Certains pensent qu’il n’y a pas de différence entre écrire pour des adultes ou pour des adolescents. Et moi je soutiens qu’il y en a une. Ecrivant dans les deux registres, je suis bien placée pour l’expérimenter. Dans la vie, lorsque nous, adultes, nous nous adressons à des petits ou à des adolescents, nous ne parlons pas de la même façon ni des mêmes sujets que lorsque nous sommes entre adultes, n’est-ce pas ? Cela ne nous viendrait pas à l’idée et cette adaptation se pratique automatiquement. Nous n’en ressentons aucune frustration. Nous n’appelons pas cela de l’hypocrisie. Il en est de même pour la littérature. J’ai commencé à écrire Les prisonniers d’Icibas pour des lecteurs adultes. Et le monde que j’avais inventé était logiquement si atroce, si illimité dans la violence, la bestialité et le désespoir que je n’ai pas pu continuer (j’abrite sans doute un Sade en moi, qui a perdu sa plume). J’ai repris ce livre en l’écrivant pour des adolescents. Le monde d’Icibas est toujours atroce, mais différemment. On peut en sortir inquiété mais intact. La balance entre désespoir et énergie de vivre penche positivement.

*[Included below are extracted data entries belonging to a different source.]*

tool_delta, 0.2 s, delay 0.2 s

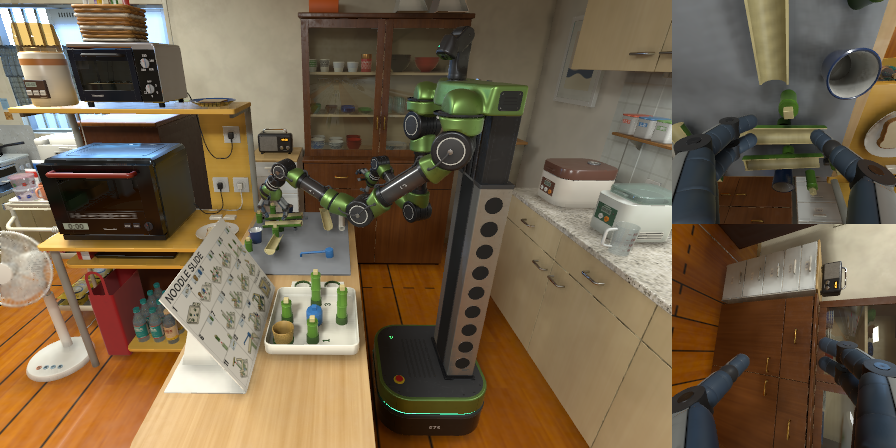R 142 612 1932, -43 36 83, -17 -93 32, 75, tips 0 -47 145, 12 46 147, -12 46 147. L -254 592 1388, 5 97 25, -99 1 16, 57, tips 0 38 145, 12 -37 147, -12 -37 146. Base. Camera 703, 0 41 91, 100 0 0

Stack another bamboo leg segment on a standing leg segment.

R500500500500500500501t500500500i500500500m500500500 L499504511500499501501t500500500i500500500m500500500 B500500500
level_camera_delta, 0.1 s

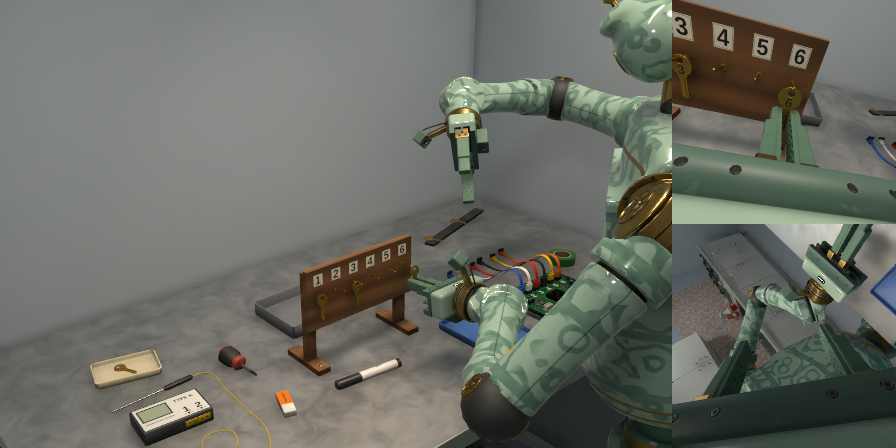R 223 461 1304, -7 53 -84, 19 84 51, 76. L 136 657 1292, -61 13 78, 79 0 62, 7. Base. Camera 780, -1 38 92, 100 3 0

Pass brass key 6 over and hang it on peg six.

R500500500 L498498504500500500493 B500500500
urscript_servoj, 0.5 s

Oui, je crois que c’est cela la subtilité de la littérature qui s’adresse aux adolescents : s’il s’agit de romans, (ni fantastique, ni science fiction), ils doivent demeurer sur une étroite frontière au delà de laquelle on n’écrit plus pour eux, les jeunes, mais pour nos pairs, les adultes. Et cela est si ténu que je serais bien incapable de délimiter cette frontière. Pour les adolescents qui lisent, lisent tout ce qui leur passe sous la main et les yeux, la littérature “ adolescente ” n’est pas leur seule nourriture. Mais j’aimerais cependant qu’ils la reconnaissent comme leur littérature : un refuge pas toujours confortable, chaotique et inquiétant, ma foi, mais aménagé pour eux. Ils ont aimé Oh, boy ! de Marie-Aude Murail, ils ont aimé Fils de guerre de Xavier Laurent Petit et Attention fragiles de Marie Sabine Roger et tant d’autres histoires terribles mais qui, repeintes aux couleurs d’un réalisme adulte, vous le savez, seraient insoutenables pour eux. Je pense même, inutiles, néfastes.

Ce qui est important dans la littérature pour l’adolescence n’est pas tant la description de l’horreur des événements dans lesquels le héros est plongé, mais l’énergie, le courage qui lui permettent de les traverser. Voilà ce qu’est selon moi la littérature adolescente : des écritures de grande qualité, des écrivains sans concession, qui ont des convictions et qui naturellement se coulent dans les limites qui sont celles de l’adulte qui s’adresse au plus jeune. Initier, ouvrir, émouvoir, passionner, questionner, surprendre, mais ne jamais désespérer.